夜は新実先生を囲んで夕食をご一緒しました。その場で「明日、どこか空いた時間に「空」の子が歌う「南海譜」を聴いてください」とお願いしました。「いいですよ。楽しみですね」とのお答えをいただき、すぐにメールで連絡配信していただいたことはご承知のとおりです。

【2月2日(日)】
朝、一番に新実先生に「南海譜」を聴いていただくことを知らせ、少し練習をしました。まさしく11月10日以来ただの一度も歌っていない、文字通り3ヶ月ぶりのブッツケ本番です。今日の演奏会には4つの合唱団が参集していますが、朝イチから本番とは全く関係のない曲を練習している合唱団は「空」だけでしょう。3ヶ月ぶりのブッツケ本番を作曲者本人に聴いてもらおうってわけですから、自分で言うのも何ですが日本一ズウズウシイ指導者ですよ嶋田先生は。だけどそのズウズウシさには理由がありまして、昨日の練習で「新実先生の指揮で「白いうた青いうた」を歌ってみたい人はいますか?」と聞いたら全員が手を上げる合唱団ですからね。みんなの願いを実現するためには相応の布石を打たなきゃならない。そのためには多少ともズウズウシくならないと世の中渡っていけませんよ。
見事に歌えるもんですね。多少アヤフヤなところがありましたが、一番アヤフヤだったのは嶋田先生の「歌詞を伝えるクチビル」で歌詞間違えまくり。そんなアヤフヤ指揮でも何とか歌い切ってしまうのですから大したもんです。「自分がチャンと指揮をすれば大丈夫」と、わけの分からない自信をつけた嶋田先生でした。
ステージに移動します。会場では「花すみれ」と東海メールクワイアーのほぼ全員が着席して聴いています。本番では「空」の演奏を聴くことができないかもしれないのでリハーサルを聴いておこう…という気持ちの表れでしょう。誰が聴いていようと関係ありませんが、結果的に東海メールクワイアーのメンバーに「空」の歌声を聴いていただくことができたのは、11月1日の第24回定期演奏会に向けて大きな布石となりました。
ステージでの第一声は「月のうさぎ」の全力フォルテです。「月の世界へ送りました」を楽譜通りに全力フォルテで響かせます。これを3回繰り返しました。「花すみれ」のメンバーには聴き慣れたサウンドだったと思います。大中先生の追悼コンサートに参加しようなどと考える女声合唱愛好家にとって「月のうさぎ」は100%全員が知っている名曲だからです。全力フォルテは「花すみれ」メンバーにとっては予想どおりのサウンドだったはずです。「なぜ3回も繰り返すのだろう?」と疑問に思われた方もいるはずです。でも「ここが曲の感動の頂点なのだから繰り返して練習するんでしょう」とナットクされていたと思います。そして次に出てきたサウンドは
「つーきーの せかいへー」という全力ピアニシモ。
いやぁ、うまくハマりましたねぇ。指揮している嶋田先生も全身にゾゾ毛が立ちました。「花すみれ」の方々は、この意表を突いた表現をどのように聴かれたのかな。

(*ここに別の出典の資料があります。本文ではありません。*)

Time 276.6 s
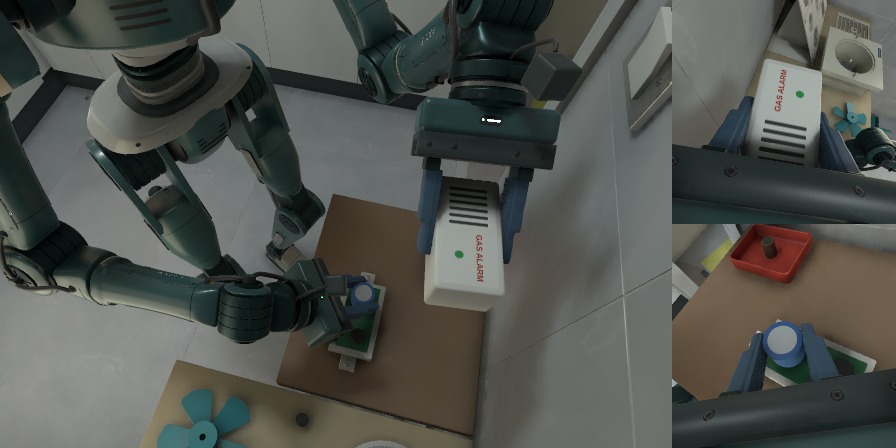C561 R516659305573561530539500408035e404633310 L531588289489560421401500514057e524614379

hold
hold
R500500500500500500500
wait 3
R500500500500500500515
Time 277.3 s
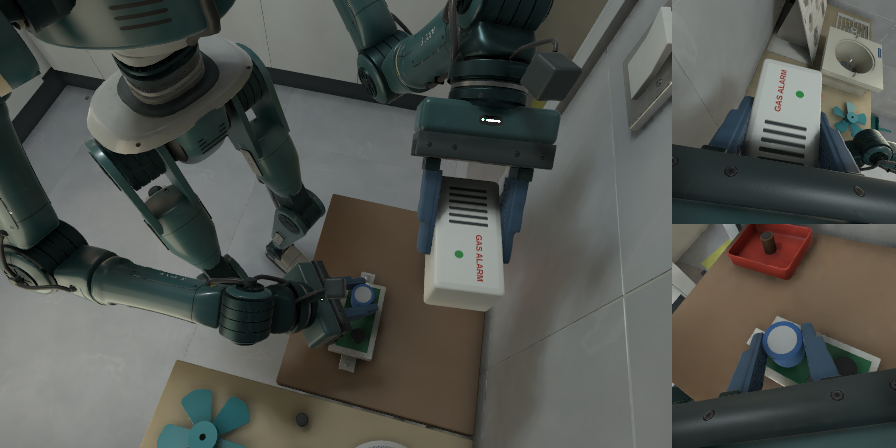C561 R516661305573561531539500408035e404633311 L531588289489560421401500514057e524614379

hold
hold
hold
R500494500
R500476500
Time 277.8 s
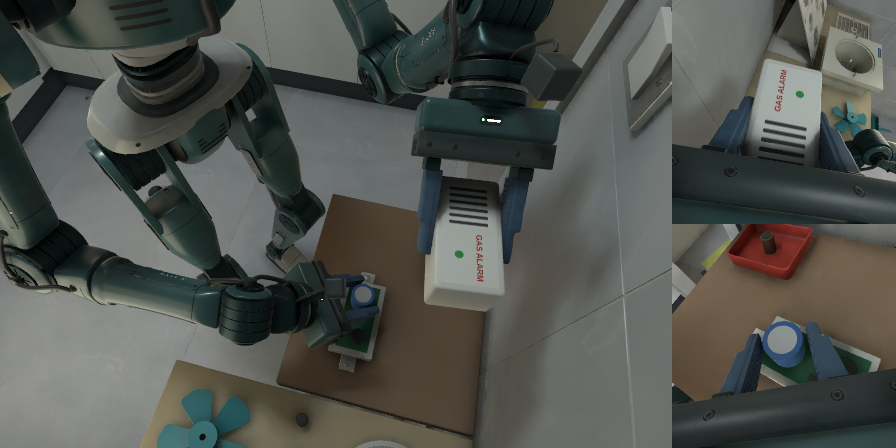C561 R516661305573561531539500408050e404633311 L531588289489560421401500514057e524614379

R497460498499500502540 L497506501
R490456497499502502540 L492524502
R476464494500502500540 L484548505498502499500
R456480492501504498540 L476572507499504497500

「うん、それでいい。素晴らしいですよ。じゃ、全部通しましょう」と言って「月のうさぎ」を通しました。出だしの霧の中にいるような歌い方も、「ある時」から始まる明るい語り方もキッチリと表現できます。そして一転、「すると うさぎは」の暗い声。「焚火の中に身を投げて…」の燃え上がる炎の声。「神様の…」の情愛に満ちた声を引き継いで「月の世界へ…」の究極ピアニシモ。全てが完璧でした。この表現が第23回定期演奏会でなぜできなかったのか?とは言いますまい。あの11月の定期演奏会での表現を土台として、さらに練り上げ高められた究極の表現です。2月2日の歌声を実現するためには、11月の演奏会までの必死の練習と本番があり、その本番を経て3ヶ月間、メンバーの中で表現が発酵する時間が必要だったのです。素晴らしかった。このメンバーの発酵が始まった段階の11月と十分に発酵した2月との表現の違いは、間もなく配布される2つのCDによって明らかになるはずです。
この後、豊田市民合唱団男声のリハーサルでメゾソプラノのNさんのバスガイド役が登場。大健闘の名バスガイドをやり遂げたのを見届けてリハーサル室に戻りました。

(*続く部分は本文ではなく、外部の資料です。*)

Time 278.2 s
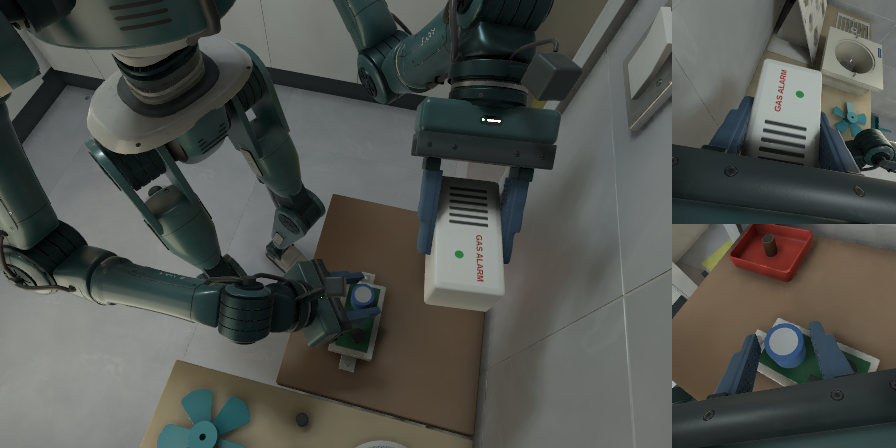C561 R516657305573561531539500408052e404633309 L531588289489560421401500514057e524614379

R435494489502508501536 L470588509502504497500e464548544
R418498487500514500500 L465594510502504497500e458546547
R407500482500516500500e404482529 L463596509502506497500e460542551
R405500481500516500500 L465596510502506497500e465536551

リハーサル室では「あめとひまわり」の冒頭のハーモニーをしつこく繰り返しました。前に書いた「母音の違い」を克服するトレーニングです。きれいにハモっているんですよ。でも足りないのです。分かりやすく例えると「あ」母音はリコーダー、「い」母音は鍵盤ハーモニカ、「う」母音は鉄琴の音色だと思ってください。リコーダーでド、鍵盤ハーモニカでミ、鉄琴でソを出したとします。それはそれで美しくハモるはずです。ですが、それは違う楽器の音色で生まれたドミソのハーモニーです。これを全部リコーダーでドミソを出したとしたら、同じ楽器の音色でドミソのハーモニーを生み出すわけで、前者と後者では全く違う響きになるわけです。
だから母音は違っても同じ楽器になるように工夫して声を響かせる必要がある。そのために「よく聴き合って。全神経を耳に集中して」とお願いしました。

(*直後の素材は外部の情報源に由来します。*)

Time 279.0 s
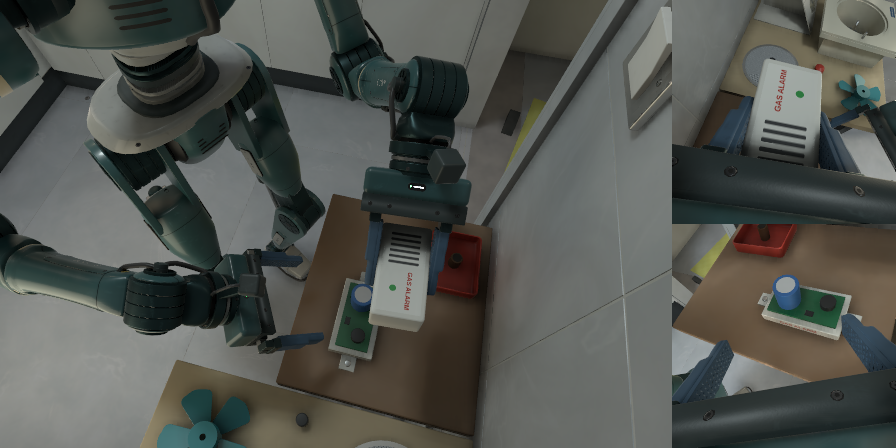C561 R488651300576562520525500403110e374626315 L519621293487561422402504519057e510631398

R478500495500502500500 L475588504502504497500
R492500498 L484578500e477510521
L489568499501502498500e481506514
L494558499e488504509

そんなにピリピリ神経を使わなくてもいいじゃん。と声が聞こえてきそうですね。そうなんです。嶋田先生も「空」に対して、ここまでの要求をしたことは今回が初めてです。サポートメンバーのTさんは「あめとひまわり」ってムズカシイんですね…と音を上げていました。TさんやHさんや恒川さんの時代には行わなかったトレーニングです。
なぜ、そういう要求が出てきたと思いますか?みんなをイジメるためだと思いますか?
みんなをイジメるためではないのです。今の「空」ならこのレベルの話ができるから、その話をして、「やってみましょう」と提言したに過ぎません。みなさんがどんなにレベルを高めたとしても、次のレベルの話があります。その一歩上の話をしたわけなんです。

東海メールクワイアーのリハーサル時間が迫ってきました。嶋田先生はメンバーですからステージに移動します。みんなにはトイレにいってもらって、極力、会場で東海メールクワイアーのリハーサルを聴いてもらうようにお願いしました。赤いベストが散らばっている客席に向かって、一生懸命に「走れわが心」を歌いました。みんなは東海メールクワイアーのハーモニーをどう聴いてくれたのかな。ハッキリしていることは、この合唱団といっしょに11月1日に「コタンの歌」をうたい上げる…ということです。
ウイルあいち始まって以来の180人がステージに乗るという合唱台が組みあがっています。ウイルあいちのスタッフに感謝です。全員が参集して新実徳英先生が登壇。そのリハーサルは素晴らしいものでした。嶋田先生も合唱団「空」のメンバーの横で、一人の合唱団員として対等に歌っていました。なかなかできない体験でしたね。幸せでした。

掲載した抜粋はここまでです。